Bird Photography

Female cardinal enjoying the winter sun

On the mornings when I have time, I like to start the day in my favorite chair with coffee and morning devotions. I can look to the right and view my bird station out the window. Birdwatching seems to be a hobby of older folks, not because we’re bored but because we have the time to enjoy the simple things in life. We may be retired or empty-nesters so we’re not changing diapers, chasing toddlers, monitoring homework or running to our children’s activities. We finally have time to explore and enjoy our hobbies.

Red Bellied Woodpecker

I have always loved birds and have fed them in our backyard for over 20 years. In the last 10 years or so the feeders are filled year round. But recently I’ve had time to really sit and watch the birds. Then I stumbled on the FeederWatch program with Cornell University. OK, why not? I watch them anyway so it seemed like a natural progression. I have loved every minute!!!! Not only is it enjoyable to feed, watch and count them but it’s a great photographic opportunity.
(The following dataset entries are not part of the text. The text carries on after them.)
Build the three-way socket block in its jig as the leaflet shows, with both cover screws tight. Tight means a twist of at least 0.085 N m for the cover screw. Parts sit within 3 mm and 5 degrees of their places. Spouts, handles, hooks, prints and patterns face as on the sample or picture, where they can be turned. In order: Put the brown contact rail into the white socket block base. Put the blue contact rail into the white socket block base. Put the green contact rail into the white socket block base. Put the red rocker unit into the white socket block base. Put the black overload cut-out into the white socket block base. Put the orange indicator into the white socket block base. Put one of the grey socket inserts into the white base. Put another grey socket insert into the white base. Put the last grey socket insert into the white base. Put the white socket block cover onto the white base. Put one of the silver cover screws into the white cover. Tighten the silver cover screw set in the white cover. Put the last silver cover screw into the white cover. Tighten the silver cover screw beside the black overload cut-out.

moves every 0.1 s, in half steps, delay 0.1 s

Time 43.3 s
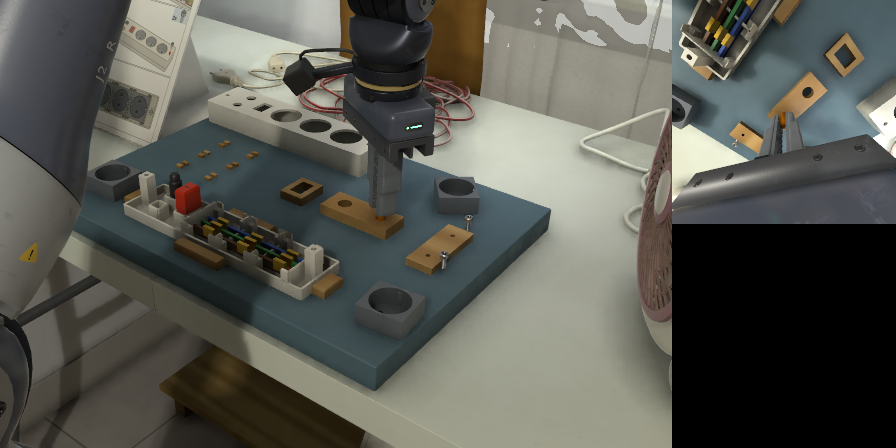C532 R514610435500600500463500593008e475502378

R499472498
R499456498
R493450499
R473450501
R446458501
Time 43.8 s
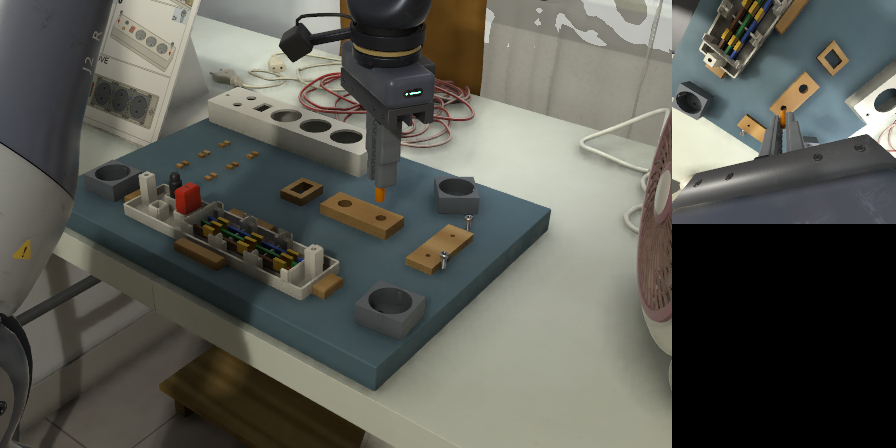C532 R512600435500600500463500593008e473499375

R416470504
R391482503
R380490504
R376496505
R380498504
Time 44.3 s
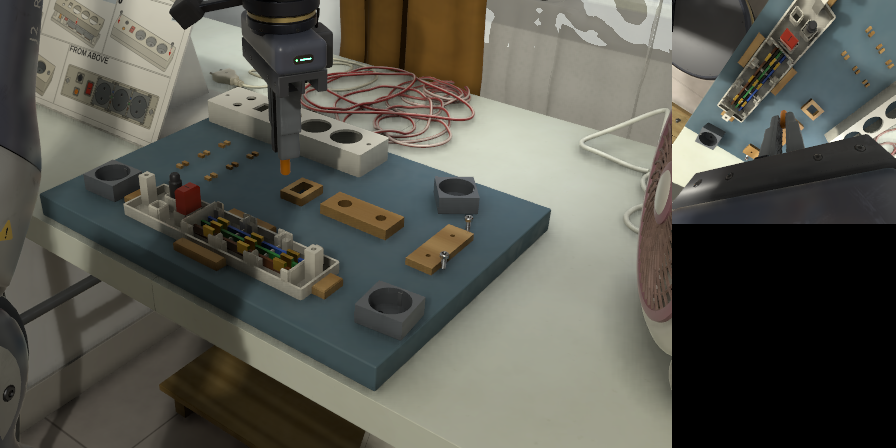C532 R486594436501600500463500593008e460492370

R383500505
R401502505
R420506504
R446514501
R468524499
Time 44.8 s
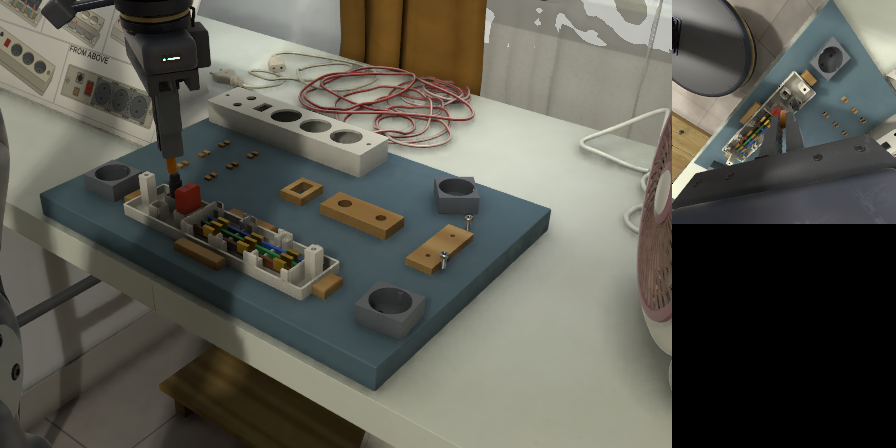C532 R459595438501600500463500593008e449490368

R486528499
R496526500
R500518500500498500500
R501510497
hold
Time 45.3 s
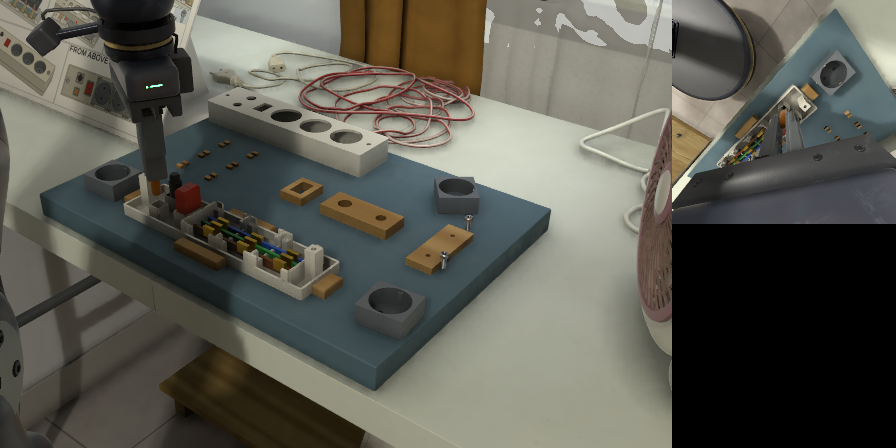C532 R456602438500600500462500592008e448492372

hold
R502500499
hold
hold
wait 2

White Breasted Nuthatch and Dark Eyed Junco

In the past I was content to photograph the birds at the feeder but this winter I decided to change things up. Provide more photogenic opportunities for me and more options for the birds. Hank was kind enough to donate a shade table he used for his giant melons. We created what I now call my “bird table” with old logs and stumps from the woods. It took a little over a week before the birds used it, but they sure enjoy it now! We also found an old pine log that we secured to the ground on the other side of the feeder. The woodpeckers and nuthatches search for insects and the other birds perch on the top.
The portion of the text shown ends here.